Site-specific integration has emerged as a promising strategy for precise Chinese hamster ovary (CHO) cell line engineering and predictable cell line development. CRISPR/Cas9 with homology-directed repair (HDR) pathway enables precise integration of transgenes into target genomic sites. However, inherent recalcitrance to HDR-mediated targeted integration (TI) of transgenes results in low targeting efficiency, thus requires selection process to acquire targeted integrant in CHO cells. Here we explored several parameters that influence the targeting efficiency using the promoter-trap based single or double knock-in (KI) monitoring system.
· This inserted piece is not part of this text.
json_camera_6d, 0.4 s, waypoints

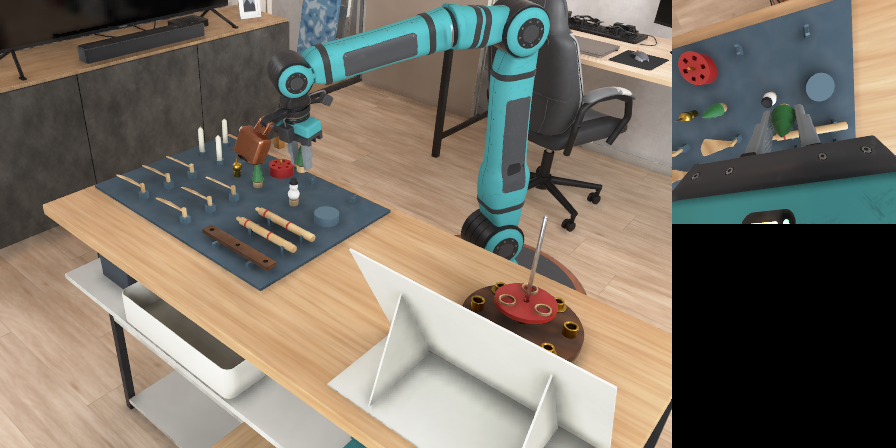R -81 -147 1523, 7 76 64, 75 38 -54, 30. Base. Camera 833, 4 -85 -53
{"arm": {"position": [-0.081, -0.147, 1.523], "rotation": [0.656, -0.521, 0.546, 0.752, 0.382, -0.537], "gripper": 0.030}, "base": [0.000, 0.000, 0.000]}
A simple change in the donor template design by adding sgRNA recognition sequences strongly increased KI efficiency by 2.9–36 fold depending on integration sites and culture mode, compared with conventional circular donor plasmids. Furthermore, sequential and simultaneous KI strategies enabled the generation of double KI populations about 1–4% without the need of additional enrichment processes. This simple optimized strategy not only allowed efficient CRISPR/Cas9-mediated TI in CHO cells but also paved the way for the applicability of multiplexed KIs in one experimental step without the requirement of sequential and independent CHO cell line development procedures.